『ゆきゆきて、神軍』(1987年)で知られる伝説の映画作家、原一男が『全身小説家』(1994年)以来、実に23年ぶりのドキュメンタリー作品『ニッポン国VS泉南石綿村』(3月10日公開)を完成させた。撮影に8年、編集に2年を費やしたという本作は、上映時間がなんと215分! 3時間35分もの記録映画と聞けば尻込みしてしまいそうだが、これが実に面白い。これだけの長尺にもかかわらず、まったく目が離せないのだ。その理由を紐解いていきたい。

裁判の行方よりも、ひとりひとりを凝視する

『ニッポン国VS泉南石綿村』は、「大阪・泉南アスベスト国家賠償請求訴訟」の行方を追いかけた作品である。

「大阪・泉南アスベスト国家賠償請求訴訟」は、大阪・泉南地域の石綿(アスベスト)工場の元労働者や遺族らが国を訴えた裁判。泉南は、明治の終わりから石綿産業で栄えたが、アスベストは肺に吸い込むと長い潜伏期間の末、肺ガンや中皮腫を発症する恐ろしい物質だった。国は70年以上も前から調査を開始し、健康被害を把握していながら、経済の発展を優先し、具体的な規制や対策をおこなってこなかった。2006年5月、原告らが国の責任を問うために提訴。そこから、2014年10月に国が敗訴するまでの怒涛の道のりを追いかけている。

どうにか逃げようとする国側の、潔さ皆無の対応。長引く裁判。その間にも、原告団はひとり、また、ひとりと命を失っていく。弔い合戦と化していく裁判は、まさにエモーショナルだ。

だが、この映画の真の魅力は、被害者たちが国を打ち負かす様にあるわけではない。名もなき人々の不屈の抵抗を凝視してはいる。だが、被害者である原告側を、単純に哀れんだり、美化したりはしていない。そうではなく、彼ら彼女らを、真に見つめるべき「人間」として、映像におさめているのだ。

人間はあやうく、足並みが揃わないから面白い

ドキュメンタリーであれ、フィクションであれ、こうしたシリアスな題材の作品のほとんどは、被害者を「悲劇の主人公」に規定してしまう。観る側の同情心をシンプルに煽ることを最優先させるためだ。

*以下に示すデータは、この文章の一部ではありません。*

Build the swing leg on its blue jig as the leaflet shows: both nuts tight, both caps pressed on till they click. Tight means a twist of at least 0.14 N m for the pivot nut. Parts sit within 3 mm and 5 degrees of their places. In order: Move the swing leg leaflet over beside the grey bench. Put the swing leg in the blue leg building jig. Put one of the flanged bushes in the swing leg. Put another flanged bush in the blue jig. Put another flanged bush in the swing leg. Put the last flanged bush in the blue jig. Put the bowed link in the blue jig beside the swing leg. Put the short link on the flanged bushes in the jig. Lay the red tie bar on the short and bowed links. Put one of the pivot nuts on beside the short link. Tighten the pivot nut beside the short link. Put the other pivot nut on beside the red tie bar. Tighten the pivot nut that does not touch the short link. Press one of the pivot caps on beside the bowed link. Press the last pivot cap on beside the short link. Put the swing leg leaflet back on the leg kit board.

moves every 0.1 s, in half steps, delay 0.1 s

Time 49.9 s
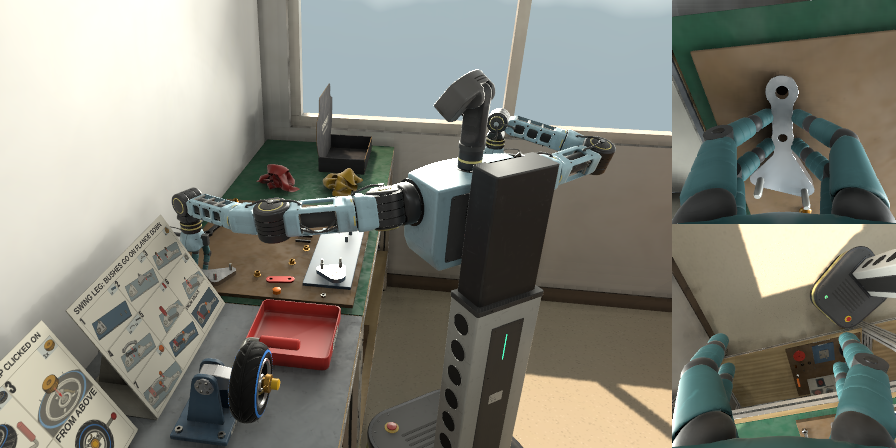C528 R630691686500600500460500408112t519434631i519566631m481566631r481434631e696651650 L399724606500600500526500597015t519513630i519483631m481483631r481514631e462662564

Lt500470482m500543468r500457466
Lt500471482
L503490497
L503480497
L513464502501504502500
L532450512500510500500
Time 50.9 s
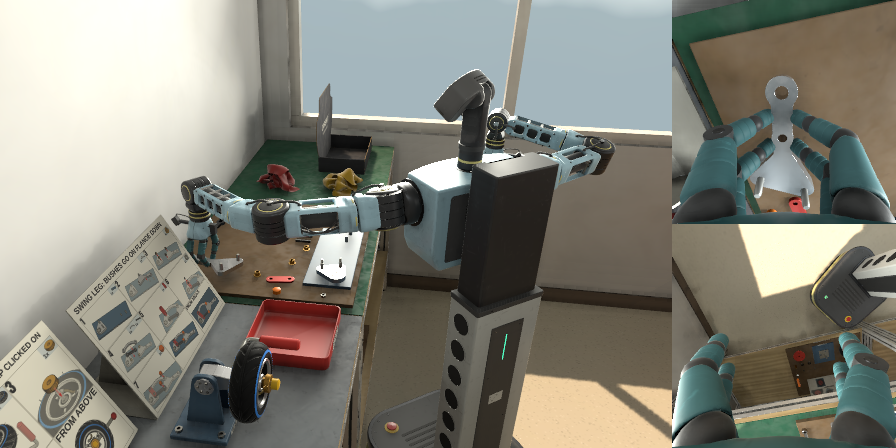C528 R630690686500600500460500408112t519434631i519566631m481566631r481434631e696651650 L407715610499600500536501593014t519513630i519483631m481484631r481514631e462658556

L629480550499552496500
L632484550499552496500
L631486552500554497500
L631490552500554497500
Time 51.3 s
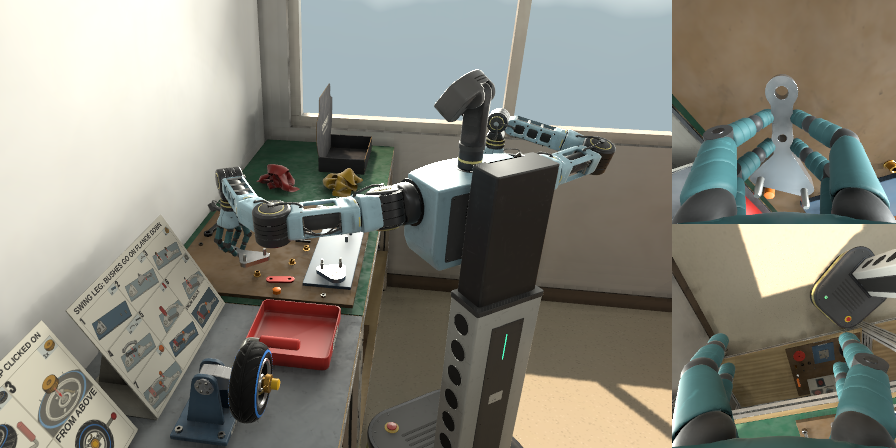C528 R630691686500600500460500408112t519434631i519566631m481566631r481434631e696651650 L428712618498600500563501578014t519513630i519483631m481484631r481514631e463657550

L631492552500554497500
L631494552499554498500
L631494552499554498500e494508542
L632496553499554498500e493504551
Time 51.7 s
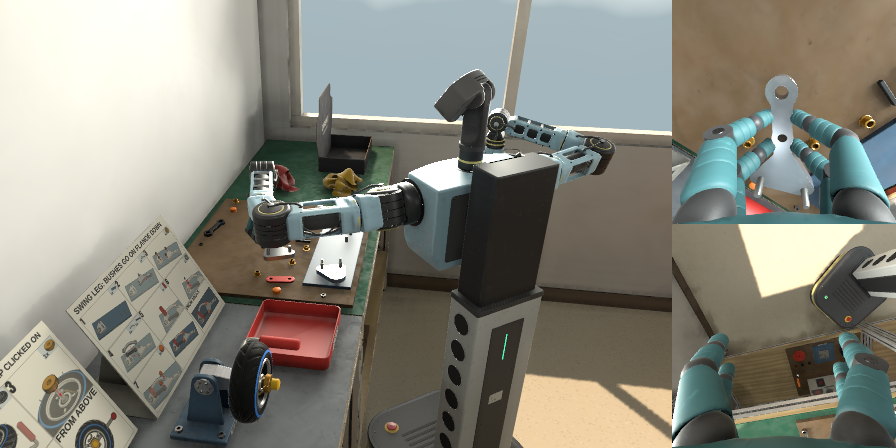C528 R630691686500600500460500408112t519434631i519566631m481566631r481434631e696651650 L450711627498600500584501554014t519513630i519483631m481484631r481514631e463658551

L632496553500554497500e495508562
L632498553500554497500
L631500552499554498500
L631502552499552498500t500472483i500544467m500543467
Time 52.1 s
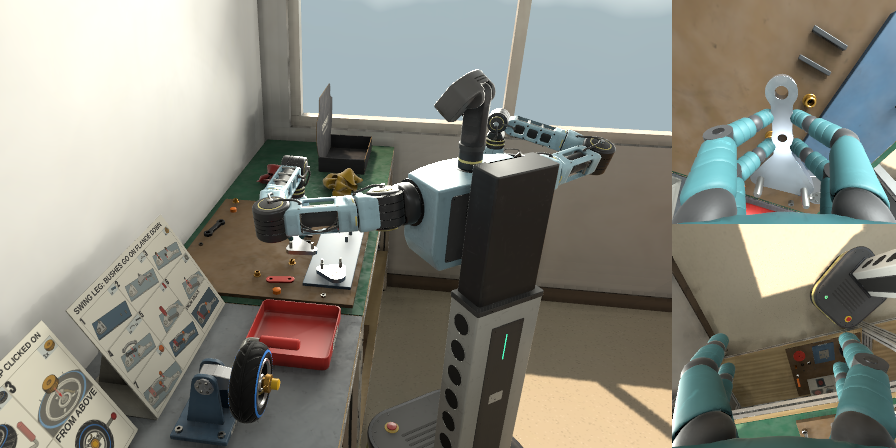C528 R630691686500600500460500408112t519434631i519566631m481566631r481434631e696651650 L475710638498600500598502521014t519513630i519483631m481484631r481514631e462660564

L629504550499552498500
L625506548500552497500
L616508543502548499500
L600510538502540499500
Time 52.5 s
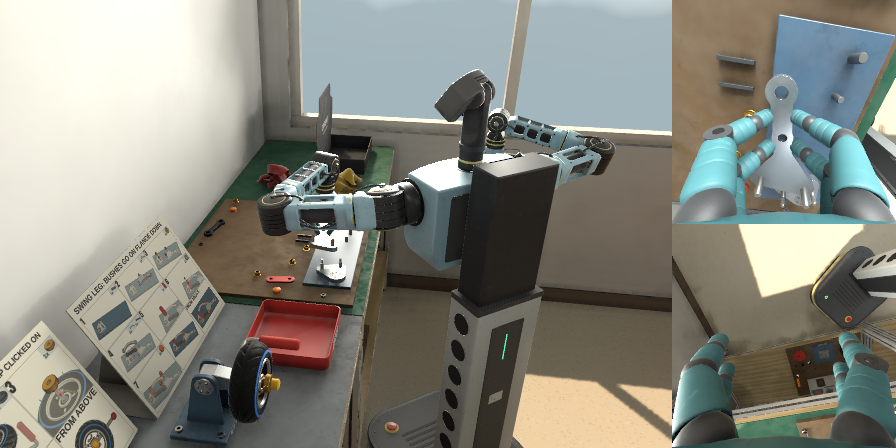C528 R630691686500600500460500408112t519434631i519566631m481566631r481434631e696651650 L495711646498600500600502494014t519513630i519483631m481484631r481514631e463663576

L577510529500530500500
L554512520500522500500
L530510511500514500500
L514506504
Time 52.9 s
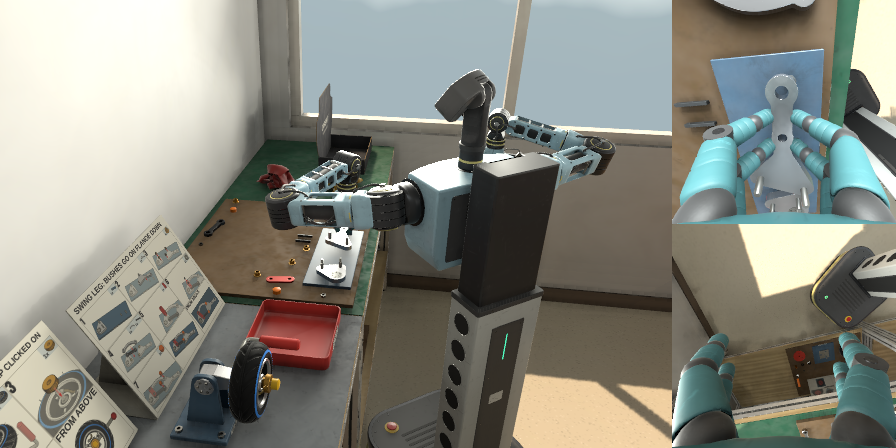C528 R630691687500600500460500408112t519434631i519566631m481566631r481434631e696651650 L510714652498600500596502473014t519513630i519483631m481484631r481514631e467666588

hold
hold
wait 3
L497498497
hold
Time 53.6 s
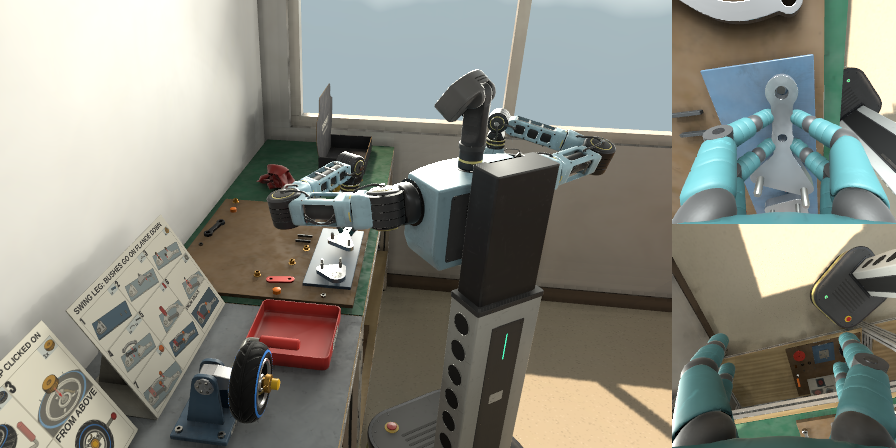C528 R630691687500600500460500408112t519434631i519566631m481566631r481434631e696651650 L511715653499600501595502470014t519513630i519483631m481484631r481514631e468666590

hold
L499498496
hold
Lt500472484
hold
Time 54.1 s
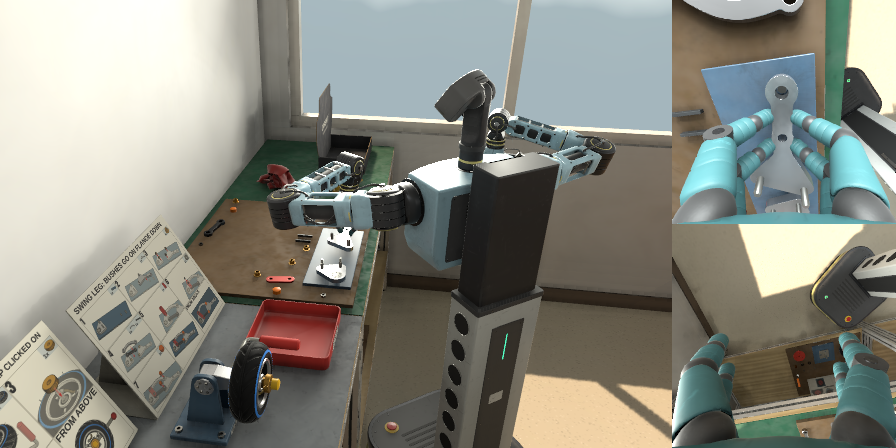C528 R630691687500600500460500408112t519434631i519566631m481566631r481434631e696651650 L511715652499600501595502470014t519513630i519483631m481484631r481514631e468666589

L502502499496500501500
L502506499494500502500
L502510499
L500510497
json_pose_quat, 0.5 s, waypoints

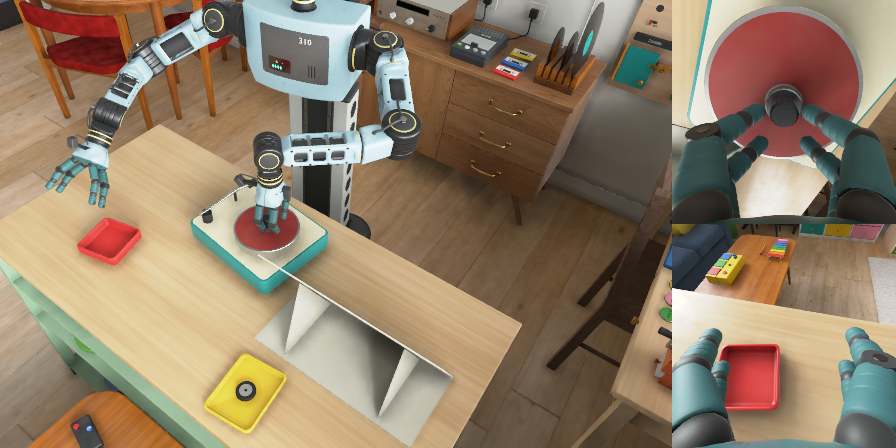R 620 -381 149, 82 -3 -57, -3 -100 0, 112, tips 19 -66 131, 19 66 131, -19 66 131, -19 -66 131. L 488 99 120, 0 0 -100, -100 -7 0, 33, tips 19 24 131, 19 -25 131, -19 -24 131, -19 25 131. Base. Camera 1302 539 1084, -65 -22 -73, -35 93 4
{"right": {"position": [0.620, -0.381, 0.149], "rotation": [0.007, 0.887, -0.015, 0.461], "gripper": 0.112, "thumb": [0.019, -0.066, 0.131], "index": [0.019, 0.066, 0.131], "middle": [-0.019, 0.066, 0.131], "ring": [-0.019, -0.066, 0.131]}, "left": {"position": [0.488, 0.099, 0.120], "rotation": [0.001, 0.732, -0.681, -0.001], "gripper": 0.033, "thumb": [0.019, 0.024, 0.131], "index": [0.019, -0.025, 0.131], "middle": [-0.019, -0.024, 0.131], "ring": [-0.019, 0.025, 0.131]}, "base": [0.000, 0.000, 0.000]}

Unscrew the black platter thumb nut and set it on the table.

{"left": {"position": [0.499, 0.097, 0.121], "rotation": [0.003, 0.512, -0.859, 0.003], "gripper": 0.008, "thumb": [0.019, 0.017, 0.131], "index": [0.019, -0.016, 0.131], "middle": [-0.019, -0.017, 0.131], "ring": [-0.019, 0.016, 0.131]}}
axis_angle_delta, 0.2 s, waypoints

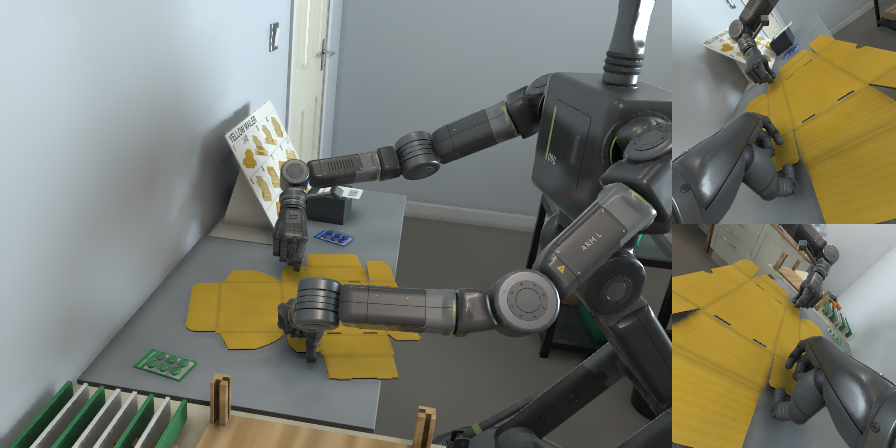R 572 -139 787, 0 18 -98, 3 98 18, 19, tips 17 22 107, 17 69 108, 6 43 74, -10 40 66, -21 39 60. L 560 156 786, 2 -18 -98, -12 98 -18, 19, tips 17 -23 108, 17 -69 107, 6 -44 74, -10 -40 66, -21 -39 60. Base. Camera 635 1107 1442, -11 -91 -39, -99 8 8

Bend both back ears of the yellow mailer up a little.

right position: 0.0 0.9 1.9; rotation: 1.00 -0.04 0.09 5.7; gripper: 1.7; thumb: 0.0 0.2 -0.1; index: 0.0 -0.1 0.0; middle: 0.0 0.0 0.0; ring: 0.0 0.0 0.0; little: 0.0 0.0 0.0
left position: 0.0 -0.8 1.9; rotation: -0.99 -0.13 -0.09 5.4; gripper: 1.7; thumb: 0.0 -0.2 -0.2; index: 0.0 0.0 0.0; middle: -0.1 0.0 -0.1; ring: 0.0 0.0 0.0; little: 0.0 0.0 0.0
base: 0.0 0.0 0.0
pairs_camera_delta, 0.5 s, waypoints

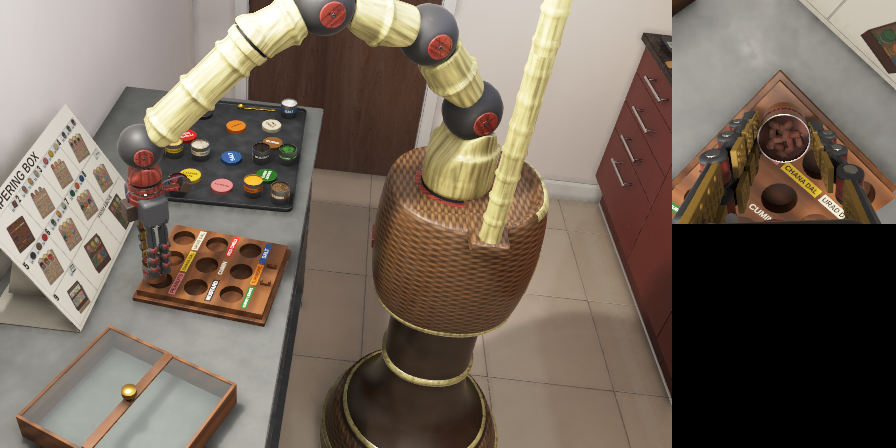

とりわけ、今回の作品のように、被害者が複数いて、その人々が集団で決起している場合は、混乱が生じないようにグループ全体を「正義」という、わかりやすく安易なファクターでくるんでしまう。だが、それではただの、つまらない勧善懲悪ものになってしまう。原一男はそうした愚を犯さない。呆れるほどの地道さで、ひとりひとりにカメラを向け、寄り添い、決して「ひとつの色」で染め上げることをしない。

原告団には、さまざまな考え方の人がいる。武闘派もいれば、穏健派もいる。正義を押し通そうとする人もいれば、何が何でもという強引さからは一歩退きたい人もいる。だから、必ずしも一致団結しているわけではないし、足並みが揃っているわけでもない。ときには弁護団との軋轢だって生じる。

考えてみれば、当たり前だ。ひとりひとり独立した大人であり、集団とは個人の集まりにすぎないのだから。原監督は、この真実から目をそらさず、そんな「すれ違い」のあやうさを視界に捉えながら、その上で人間を肯定してみせる。

この映画が、まったく退屈さを感じさせない理由は、人間という存在の複雑さに首を傾げるのではなく、その複雑さも含めて、まるごと痛快に描いているからに他ならない。そう、一筋縄ではいかないから、人間は面白い。その面白さににじり寄る映画の腕力が、痛快さを呼び起こすと言ってもいい。

本作では、バタバタと人が死んでいく。その様は無念である。ところが、映画は決して悲壮感をまとったりはしない。語弊があるかもしれないが、犠牲者が生まれれば生まれるほど、立ち止まることのない映画のスピードは加速していく。本作は二部構成だが、丁寧な前半から一転、後半は「止まらない」勢いで走りぬく。3時間35分は本当にあっという間だ。

原監督は、自然に映り込む個人個人の「違い」を決して見逃さない。例えば、アスベストに侵され、死期を悟っているかに思える夫が「絶望」を口にしているそのすぐ隣で、妻が「この人は幸せよ」と彼の人生を全肯定してしまうのだ。この、決して作為では脚本化しえぬ庶民の「原初の生命力」がいたるところに地雷のように埋まっているからこそ、『ニッポン国VS泉南石綿村』は一瞬も目を離すことができないのだ。